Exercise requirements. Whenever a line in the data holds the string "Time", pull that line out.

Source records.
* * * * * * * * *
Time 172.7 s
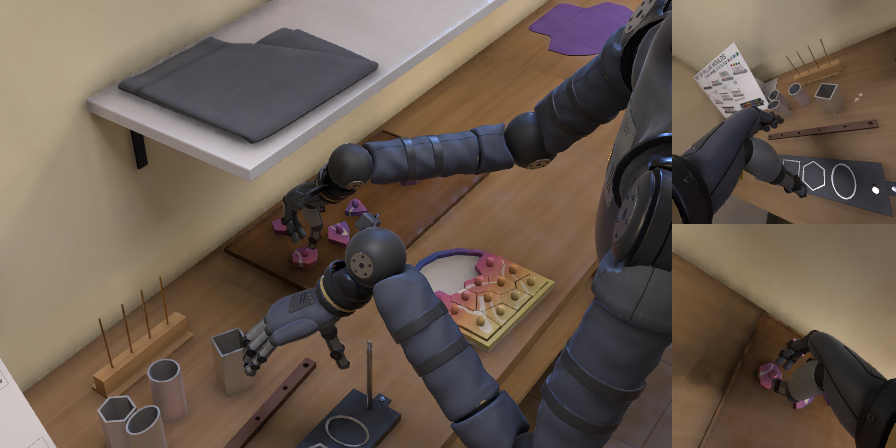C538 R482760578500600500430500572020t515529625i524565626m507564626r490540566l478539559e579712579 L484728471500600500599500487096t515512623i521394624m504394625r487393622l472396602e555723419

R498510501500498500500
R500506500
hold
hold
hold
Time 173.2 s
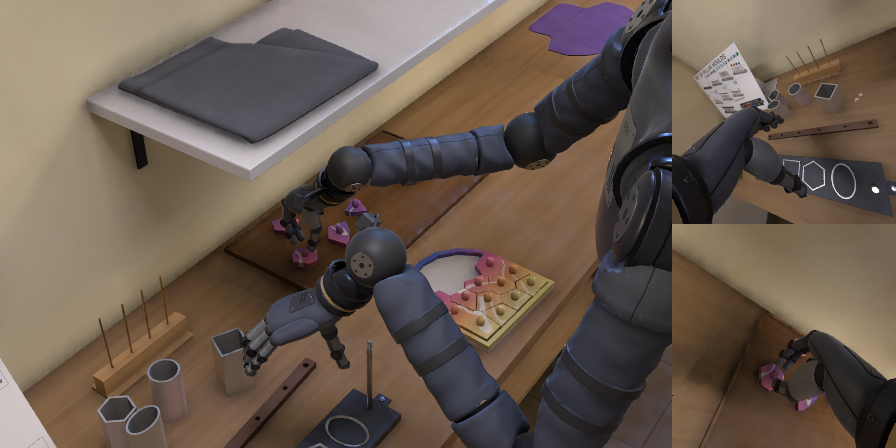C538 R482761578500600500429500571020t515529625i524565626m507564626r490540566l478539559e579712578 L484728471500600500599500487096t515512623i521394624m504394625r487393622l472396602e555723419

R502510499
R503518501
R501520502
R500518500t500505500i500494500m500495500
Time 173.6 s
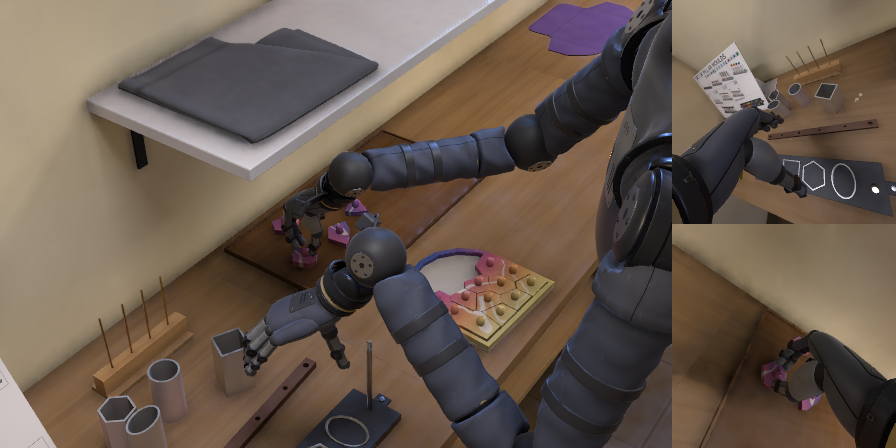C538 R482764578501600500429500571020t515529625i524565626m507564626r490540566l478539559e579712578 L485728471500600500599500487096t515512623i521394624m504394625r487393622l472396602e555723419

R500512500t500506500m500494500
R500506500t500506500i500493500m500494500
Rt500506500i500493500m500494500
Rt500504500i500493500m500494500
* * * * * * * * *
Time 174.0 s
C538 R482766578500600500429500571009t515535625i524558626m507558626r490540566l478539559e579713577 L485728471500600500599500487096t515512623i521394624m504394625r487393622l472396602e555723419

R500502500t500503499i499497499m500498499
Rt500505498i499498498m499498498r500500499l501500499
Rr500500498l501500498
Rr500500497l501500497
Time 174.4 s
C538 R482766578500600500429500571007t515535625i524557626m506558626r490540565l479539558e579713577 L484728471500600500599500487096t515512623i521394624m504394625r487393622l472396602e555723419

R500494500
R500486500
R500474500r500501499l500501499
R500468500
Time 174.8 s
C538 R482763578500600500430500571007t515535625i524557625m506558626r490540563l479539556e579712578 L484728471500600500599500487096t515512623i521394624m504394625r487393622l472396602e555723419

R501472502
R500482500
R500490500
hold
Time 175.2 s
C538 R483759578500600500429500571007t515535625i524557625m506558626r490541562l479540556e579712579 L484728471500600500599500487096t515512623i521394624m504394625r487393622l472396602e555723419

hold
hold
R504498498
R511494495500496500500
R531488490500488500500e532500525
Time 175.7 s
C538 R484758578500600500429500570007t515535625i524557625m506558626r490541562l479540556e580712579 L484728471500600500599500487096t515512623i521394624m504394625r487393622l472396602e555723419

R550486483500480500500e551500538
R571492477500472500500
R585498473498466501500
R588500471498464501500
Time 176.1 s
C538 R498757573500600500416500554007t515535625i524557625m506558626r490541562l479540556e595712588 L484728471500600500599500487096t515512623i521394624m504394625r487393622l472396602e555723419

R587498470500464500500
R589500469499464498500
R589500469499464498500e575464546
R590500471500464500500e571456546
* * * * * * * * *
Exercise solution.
Time 172.7 s
Time 173.2 s
Time 173.6 s
Time 174.0 s
Time 174.4 s
Time 174.8 s
Time 175.2 s
Time 175.7 s
Time 176.1 s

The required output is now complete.